The bill could be expected to be viewed as a step in the right direction by advocates for water quality and property owners, but this bill seems to be no more popular with some agencies than the previously rejected full proximity measures.
“It just doesn’t address the problem we have on Lake Martin, where we have wakes being created by other boats,” explained Lake Martin Resource Association president John Thompson. “When fishermen in these sloughs get ready to go from one spot to another, they gear up, take off and kick up a big wake. The same goes for personal watercraft getting into small sloughs and going round and round to create big wakes. And it doesn’t address the problem of rude boaters that come in too fast and too close, endangering property and people in the water.
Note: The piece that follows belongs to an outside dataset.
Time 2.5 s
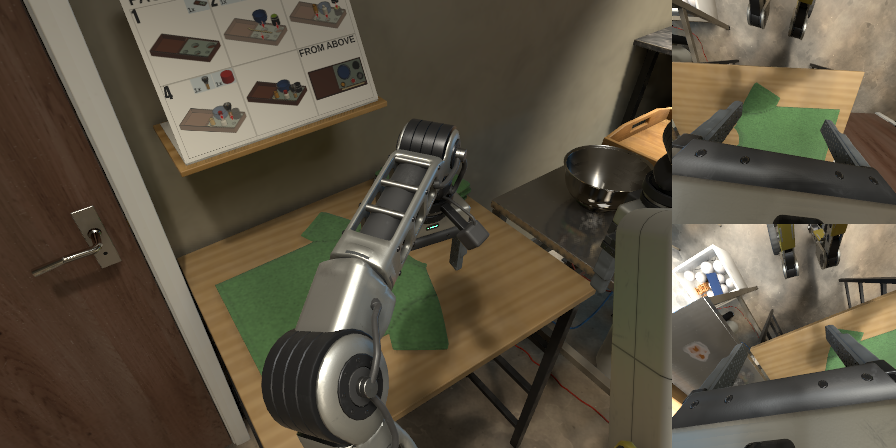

It just doesn’t go far enough.” Local lake homeowner and business owner Jamie Burnett agreed with Thompson but has a different perspective. “I am all for a proximity law, but I don’t think going after just one sport is the right way to address it,” Burnett said. “And I don’t think criminalizing one sport will change the erosion. I think, instead, it endangers surfers, and there has to be a better answer.”
Burnett’s fear is that wake surfers will be forced into the center lane of boat traffic, where downed surfers will be less visible to fast-moving boat traffic and vulnerable to injury.
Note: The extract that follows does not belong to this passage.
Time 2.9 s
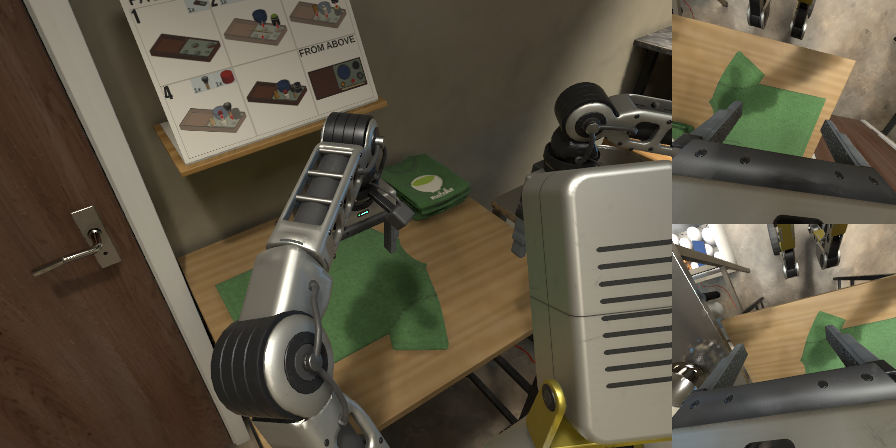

“I also think that when wake surfers move into the center, more boat traffic will move out closer to the shoreline. We will still have the wake action close to the shorelines,” she said. “If we’re going to regulate, we should regulate all of the sports together. I think there are more questions to answer before we start to legislate it and criminalize people who are not criminals.”
Calls to the bill’s sponsors were not returned before presstime for this publication.